Runners go through the following states:
- Offline: Not running
- Starting: Service is initializing
- Repairing: In repair mode, preparing to flash firmware
- Flashing: Actively flashing firmware to Flipper
- Online: Registered with GitHub and ready for jobs
- Error: Encountered an error during operation
The system operates in two primary run levels:
- REPAIR: Focuses on flashing firmware to Flipper Zero
- NORMAL: Operates as a GitHub runner
When a new device is added or after a job completes, the system starts in REPAIR mode, flashes the device, then switches to NORMAL mode.
- The Docker container is created with device mappings for both Flipper and ST-Link
- The container's entrypoint script handles:
- Firmware flashing (in REPAIR mode)
- GitHub runner registration and startup (in NORMAL mode)

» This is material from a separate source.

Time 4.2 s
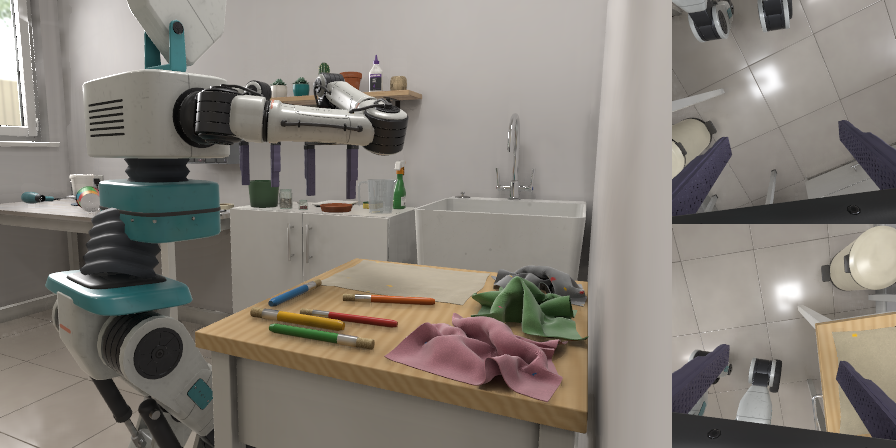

- When a job completes, the container exits with code 0, triggering a restart in REPAIR mode
-
Device not found
- Check USB connections
- Verify ST-Link and Flipper IDs
- Check
/run/
directory for environment files
-
Container fails to start
- Check Docker service status:
systemctl status docker
- Verify configuration file existence and permissions
- Check for USB device conflicts:
lsusb -t
- Check Docker service status:
-
Runner doesn't register with GitHub
- Check GitHub access token permissions
- Verify network connectivity
- Check the container logs for registration errors
-
Firmware flashing fails
- Verify ST-Link connection and permissions
- Check if the Docker container has access to the device
- Review container logs for specific errors
# Check runner service status
systemctl status github-runner-flip-<FLIPPER_SERIAL>
# View runner logs
journalctl -u github-runner-flip-<FLIPPER_SERIAL> -f
# Check monitor service status
systemctl status github-runner-monitor
# View monitor logs
tail -f /var/log/github-runner-metrics.log
# Check Docker container status
docker ps -a | grep <FLIPPER_SERIAL>
# Check udev rules
cat /etc/udev/rules.d/99-udev-flipper-zero.rules
# Verify device symlinks
ls -la /dev/flipper/
If you need to restart:
# Restart a specific runner
systemctl restart github-runner-flip-<FLIPPER_SERIAL>
# Restart the monitoring service
systemctl restart github-runner-monitor
# Restart all runner services
systemctl restart 'github-runner-flip-*'
This project is licensed under the MIT License - see the LICENSE file for details.